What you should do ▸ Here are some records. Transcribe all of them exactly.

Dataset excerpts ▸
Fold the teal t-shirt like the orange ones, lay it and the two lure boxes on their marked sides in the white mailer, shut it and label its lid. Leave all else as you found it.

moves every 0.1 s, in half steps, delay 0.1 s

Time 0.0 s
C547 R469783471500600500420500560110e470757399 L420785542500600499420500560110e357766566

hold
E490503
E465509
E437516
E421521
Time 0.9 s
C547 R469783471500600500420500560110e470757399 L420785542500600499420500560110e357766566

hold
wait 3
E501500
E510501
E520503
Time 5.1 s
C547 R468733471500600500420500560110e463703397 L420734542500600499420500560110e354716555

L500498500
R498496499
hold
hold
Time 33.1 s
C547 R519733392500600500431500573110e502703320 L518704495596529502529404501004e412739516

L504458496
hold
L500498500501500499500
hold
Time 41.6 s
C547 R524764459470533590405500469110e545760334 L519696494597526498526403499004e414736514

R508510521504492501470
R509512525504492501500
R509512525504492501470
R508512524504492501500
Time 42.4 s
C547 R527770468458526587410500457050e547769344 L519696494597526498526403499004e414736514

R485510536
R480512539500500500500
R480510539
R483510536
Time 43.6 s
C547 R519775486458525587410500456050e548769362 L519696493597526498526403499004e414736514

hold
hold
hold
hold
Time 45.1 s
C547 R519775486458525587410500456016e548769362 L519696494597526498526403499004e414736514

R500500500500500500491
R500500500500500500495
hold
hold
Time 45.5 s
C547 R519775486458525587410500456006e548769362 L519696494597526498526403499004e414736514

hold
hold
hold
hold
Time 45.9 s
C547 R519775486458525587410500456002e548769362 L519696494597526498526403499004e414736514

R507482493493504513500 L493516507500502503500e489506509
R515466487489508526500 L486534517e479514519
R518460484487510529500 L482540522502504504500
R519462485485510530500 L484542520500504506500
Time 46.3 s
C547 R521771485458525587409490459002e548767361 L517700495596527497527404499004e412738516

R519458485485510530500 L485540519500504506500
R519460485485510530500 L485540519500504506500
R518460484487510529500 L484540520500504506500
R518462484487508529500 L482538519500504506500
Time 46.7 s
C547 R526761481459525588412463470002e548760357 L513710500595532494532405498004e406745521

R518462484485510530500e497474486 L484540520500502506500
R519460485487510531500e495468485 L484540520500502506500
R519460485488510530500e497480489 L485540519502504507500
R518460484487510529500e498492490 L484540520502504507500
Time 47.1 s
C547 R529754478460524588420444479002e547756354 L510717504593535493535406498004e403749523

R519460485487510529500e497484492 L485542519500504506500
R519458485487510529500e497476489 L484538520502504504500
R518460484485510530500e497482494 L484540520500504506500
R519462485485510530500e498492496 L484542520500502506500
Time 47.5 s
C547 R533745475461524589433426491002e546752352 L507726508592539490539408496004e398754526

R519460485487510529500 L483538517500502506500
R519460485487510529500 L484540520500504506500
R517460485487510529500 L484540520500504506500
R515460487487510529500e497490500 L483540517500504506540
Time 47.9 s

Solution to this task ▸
Fold the teal t-shirt like the orange ones, lay it and the two lure boxes on their marked sides in the white mailer, shut it and label its lid. Leave all else as you found it.

moves every 0.1 s, in half steps, delay 0.1 s

Time 0.0 s
C547 R469783471500600500420500560110e470757399 L420785542500600499420500560110e357766566

hold
E490503
E465509
E437516
E421521
Time 0.9 s
C547 R469783471500600500420500560110e470757399 L420785542500600499420500560110e357766566

hold
wait 3
E501500
E510501
E520503
Time 5.1 s
C547 R468733471500600500420500560110e463703397 L420734542500600499420500560110e354716555

L500498500
R498496499
hold
hold
Time 33.1 s
C547 R519733392500600500431500573110e502703320 L518704495596529502529404501004e412739516

L504458496
hold
L500498500501500499500
hold
Time 41.6 s
C547 R524764459470533590405500469110e545760334 L519696494597526498526403499004e414736514

R508510521504492501470
R509512525504492501500
R509512525504492501470
R508512524504492501500
Time 42.4 s
C547 R527770468458526587410500457050e547769344 L519696494597526498526403499004e414736514

R485510536
R480512539500500500500
R480510539
R483510536
Time 43.6 s
C547 R519775486458525587410500456050e548769362 L519696493597526498526403499004e414736514

hold
hold
hold
hold
Time 45.1 s
C547 R519775486458525587410500456016e548769362 L519696494597526498526403499004e414736514

R500500500500500500491
R500500500500500500495
hold
hold
Time 45.5 s
C547 R519775486458525587410500456006e548769362 L519696494597526498526403499004e414736514

hold
hold
hold
hold
Time 45.9 s
C547 R519775486458525587410500456002e548769362 L519696494597526498526403499004e414736514

R507482493493504513500 L493516507500502503500e489506509
R515466487489508526500 L486534517e479514519
R518460484487510529500 L482540522502504504500
R519462485485510530500 L484542520500504506500
Time 46.3 s
C547 R521771485458525587409490459002e548767361 L517700495596527497527404499004e412738516

R519458485485510530500 L485540519500504506500
R519460485485510530500 L485540519500504506500
R518460484487510529500 L484540520500504506500
R518462484487508529500 L482538519500504506500
Time 46.7 s
C547 R526761481459525588412463470002e548760357 L513710500595532494532405498004e406745521

R518462484485510530500e497474486 L484540520500502506500
R519460485487510531500e495468485 L484540520500502506500
R519460485488510530500e497480489 L485540519502504507500
R518460484487510529500e498492490 L484540520502504507500
Time 47.1 s
C547 R529754478460524588420444479002e547756354 L510717504593535493535406498004e403749523

R519460485487510529500e497484492 L485542519500504506500
R519458485487510529500e497476489 L484538520502504504500
R518460484485510530500e497482494 L484540520500504506500
R519462485485510530500e498492496 L484542520500502506500
Time 47.5 s
C547 R533745475461524589433426491002e546752352 L507726508592539490539408496004e398754526

R519460485487510529500 L483538517500502506500
R519460485487510529500 L484540520500504506500
R517460485487510529500 L484540520500504506500
R515460487487510529500e497490500 L483540517500504506540
Time 47.9 s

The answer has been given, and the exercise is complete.